The quality assurance work is one that makes many teams uncomfortable. It requires letting scouts raise concerns and poke holes in their performance models.

The intention shouldn’t be to disprove or disparage modeling. Pretty much every MLB team has models to project draftees, minor league prospects and major leaguers. They have pitch models that can grade every pitch for every pitcher in pro ball—and college baseball, as well.

Models are attempts to quantify what happens on the field and predict how players will play for years to come. These are useful tools and indispensable for teams in the current era of the game.

But every model has its flaws. They require tweaks and improvements as problems become apparent. Letting scouts raise questions and drive discussions on where the model seems to be missing something can help improve those models more quickly.

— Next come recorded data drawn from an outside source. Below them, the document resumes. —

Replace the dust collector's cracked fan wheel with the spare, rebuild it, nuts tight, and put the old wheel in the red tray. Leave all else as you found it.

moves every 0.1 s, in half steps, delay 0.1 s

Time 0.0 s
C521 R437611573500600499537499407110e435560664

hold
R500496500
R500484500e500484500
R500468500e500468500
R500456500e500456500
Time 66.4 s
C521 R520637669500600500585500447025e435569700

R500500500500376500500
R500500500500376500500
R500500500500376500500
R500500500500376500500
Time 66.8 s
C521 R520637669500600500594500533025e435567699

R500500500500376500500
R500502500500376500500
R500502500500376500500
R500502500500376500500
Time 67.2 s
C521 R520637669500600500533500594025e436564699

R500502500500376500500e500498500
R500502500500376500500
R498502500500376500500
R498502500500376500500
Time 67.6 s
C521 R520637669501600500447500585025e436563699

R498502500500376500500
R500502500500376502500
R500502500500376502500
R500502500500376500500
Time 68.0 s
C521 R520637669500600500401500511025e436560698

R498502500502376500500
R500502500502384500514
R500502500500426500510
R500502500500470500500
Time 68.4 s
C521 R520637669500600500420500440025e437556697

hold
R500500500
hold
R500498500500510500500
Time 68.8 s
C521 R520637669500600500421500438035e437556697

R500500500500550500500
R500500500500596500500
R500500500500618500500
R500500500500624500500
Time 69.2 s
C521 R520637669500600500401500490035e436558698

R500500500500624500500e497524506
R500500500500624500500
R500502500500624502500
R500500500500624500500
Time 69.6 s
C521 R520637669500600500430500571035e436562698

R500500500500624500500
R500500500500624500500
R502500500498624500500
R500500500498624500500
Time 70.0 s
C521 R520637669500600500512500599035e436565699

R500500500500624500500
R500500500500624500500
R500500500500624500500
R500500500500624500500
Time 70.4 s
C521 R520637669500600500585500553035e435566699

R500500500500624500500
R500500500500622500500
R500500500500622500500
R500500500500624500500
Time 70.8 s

As an example, most public—and according to conversations, many private—pitch models struggle to properly evaluate changeups, which often means that scouts’ grades and pitch models disagree on changeup quality. Deception plays a role in the success of a changeup, which is something that’s difficult to quantify. When scouts and models disagree, an opportunity to improve the model arises.

Using scouts as stock analysts is an updated way of doing what scouts have done for years, and is always a way teams can prove to themselves the value of their pro scouts.

The goal with performance models and scouting reports is to project years into the future, which means that you have to wait years to learn about the accuracy of your model or your scouts’ reports. But there are things that can be tested before then. Much like Baseball America prospect rankings, teams have their own internal valuations on prospects (and big leaguers). Analytical models attempt to predict which prospects will blossom and which will wither.

Scouts do the same thing, but they can serve as a check on the models. Scouts can predict which players are going to be more valued a year from now and which players they expect to regress. A year later, a team could evaluate its scouts’ predictions. With a good staff, teams will find that the scouts are right significantly more often than they’re wrong, and it creates opportunities in trades.

MLB teams are in a never-ending race to build the best models. But if everyone is looking at the same analytical data, with the same biomechanical information, it’s hard for a team to figure out advantages. And when they do find them, the advantage is often fleeting.

The data leaves fingerprints, so when one team finds an advantage, other teams can reverse-engineer it by studying the data. One team’s secret advantage quickly becomes commonplace. This was evident in how quickly one-knee-down catcher setups spread around the majors.

If a team has an evaluative advantage from scouts, it’s not as easily replicated.

Analytics are valuable. So are scouts. The teams who figure out how to mesh the two together the best have a big advantage.